Jennifer Shelton, Contracts Assistant at Faber and Faber (Issue Sixty-four)


  1. “I’d always advise people to embrace and pursue their interests, and not conform to what they believe the industry wants from them – liking books needn’t constitute the entirety of your personality.”

Oscar Janson-Smith, Agent at Gleam Features (Issue Fifty-four)
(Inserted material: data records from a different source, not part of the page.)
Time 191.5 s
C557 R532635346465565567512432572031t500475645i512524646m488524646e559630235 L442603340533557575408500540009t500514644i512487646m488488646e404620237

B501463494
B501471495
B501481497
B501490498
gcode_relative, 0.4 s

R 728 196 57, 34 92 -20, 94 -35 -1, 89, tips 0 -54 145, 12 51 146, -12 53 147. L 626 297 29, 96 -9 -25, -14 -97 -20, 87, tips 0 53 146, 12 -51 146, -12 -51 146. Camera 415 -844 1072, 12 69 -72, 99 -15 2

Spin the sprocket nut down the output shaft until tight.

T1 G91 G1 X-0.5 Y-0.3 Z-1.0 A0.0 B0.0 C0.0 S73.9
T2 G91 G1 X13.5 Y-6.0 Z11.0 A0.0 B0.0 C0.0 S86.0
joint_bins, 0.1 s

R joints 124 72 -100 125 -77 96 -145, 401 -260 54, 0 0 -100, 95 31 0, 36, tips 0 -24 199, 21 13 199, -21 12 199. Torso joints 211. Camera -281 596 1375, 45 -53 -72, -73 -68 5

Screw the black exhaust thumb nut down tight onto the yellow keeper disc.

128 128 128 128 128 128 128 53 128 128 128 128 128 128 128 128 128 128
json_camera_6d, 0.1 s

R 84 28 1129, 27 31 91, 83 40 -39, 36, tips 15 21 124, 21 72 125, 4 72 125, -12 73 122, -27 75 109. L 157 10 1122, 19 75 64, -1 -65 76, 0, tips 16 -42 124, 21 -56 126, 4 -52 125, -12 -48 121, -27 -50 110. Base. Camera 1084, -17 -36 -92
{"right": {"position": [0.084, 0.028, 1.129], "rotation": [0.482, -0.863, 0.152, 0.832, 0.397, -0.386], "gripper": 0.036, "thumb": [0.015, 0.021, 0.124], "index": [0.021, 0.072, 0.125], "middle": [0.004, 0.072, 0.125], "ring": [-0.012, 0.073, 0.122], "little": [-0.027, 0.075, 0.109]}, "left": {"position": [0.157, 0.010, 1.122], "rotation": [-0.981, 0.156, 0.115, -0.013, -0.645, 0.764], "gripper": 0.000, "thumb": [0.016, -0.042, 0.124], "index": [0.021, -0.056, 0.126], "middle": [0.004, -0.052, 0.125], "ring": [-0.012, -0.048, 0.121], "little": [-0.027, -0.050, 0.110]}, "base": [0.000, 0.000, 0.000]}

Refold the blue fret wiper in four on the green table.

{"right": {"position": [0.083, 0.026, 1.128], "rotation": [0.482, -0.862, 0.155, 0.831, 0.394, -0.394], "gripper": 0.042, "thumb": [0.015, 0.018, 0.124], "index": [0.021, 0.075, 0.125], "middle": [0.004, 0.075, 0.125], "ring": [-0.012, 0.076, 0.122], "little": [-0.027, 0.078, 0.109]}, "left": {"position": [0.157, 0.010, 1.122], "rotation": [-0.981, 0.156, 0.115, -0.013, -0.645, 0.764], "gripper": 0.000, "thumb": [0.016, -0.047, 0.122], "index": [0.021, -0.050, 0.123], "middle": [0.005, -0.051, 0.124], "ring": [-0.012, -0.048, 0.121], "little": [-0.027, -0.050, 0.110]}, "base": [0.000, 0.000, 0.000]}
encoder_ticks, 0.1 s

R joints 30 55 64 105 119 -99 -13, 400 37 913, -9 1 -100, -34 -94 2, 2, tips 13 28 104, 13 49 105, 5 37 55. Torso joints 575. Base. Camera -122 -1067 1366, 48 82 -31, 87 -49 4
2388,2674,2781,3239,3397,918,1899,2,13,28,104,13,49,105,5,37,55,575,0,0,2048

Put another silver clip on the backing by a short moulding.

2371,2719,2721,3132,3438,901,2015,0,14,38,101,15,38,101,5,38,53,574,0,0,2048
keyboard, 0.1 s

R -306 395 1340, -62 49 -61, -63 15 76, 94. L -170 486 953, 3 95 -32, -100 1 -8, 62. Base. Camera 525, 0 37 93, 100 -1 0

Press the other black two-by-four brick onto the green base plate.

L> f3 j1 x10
  1. “If you’re applying for an agency position then you should definitely know who their biggest clients are, the books they’ve published recently, and something about the specific agent the position is with.”

Liza DeBlock, Foreign Rights Executive at Mushens Entertainment (Issue Eighteen)


  1. “For an entry-level job, you’re not always going to be doing the most glamorous things – what’s attractive to me is when someone knows this and is happy to muck in and integrate into the team with a can-do attitude.”

Holly Harley, Commissioning Editor at Piaktus Non-Fiction (Issue Three)


  1. “You don’t have to wait for the perfect role. Many roles in publishing require transferable skills, so don’t be afraid to consider stepping outwards as it can become a huge step forwards!”

Jemma North, Junior Editor at Sweet Cherry Publishing (Issue Ninety-six)


We know that following these tips can be tricky and frustrating at times but wherever you are in the application process – just starting out, or at application number 500, interview number zero – don’t get discouraged, you’ll get there in the end!


Good luck with your applications! We look forward to eventually interviewing you for your unique advice one day when you make it in the industry, too.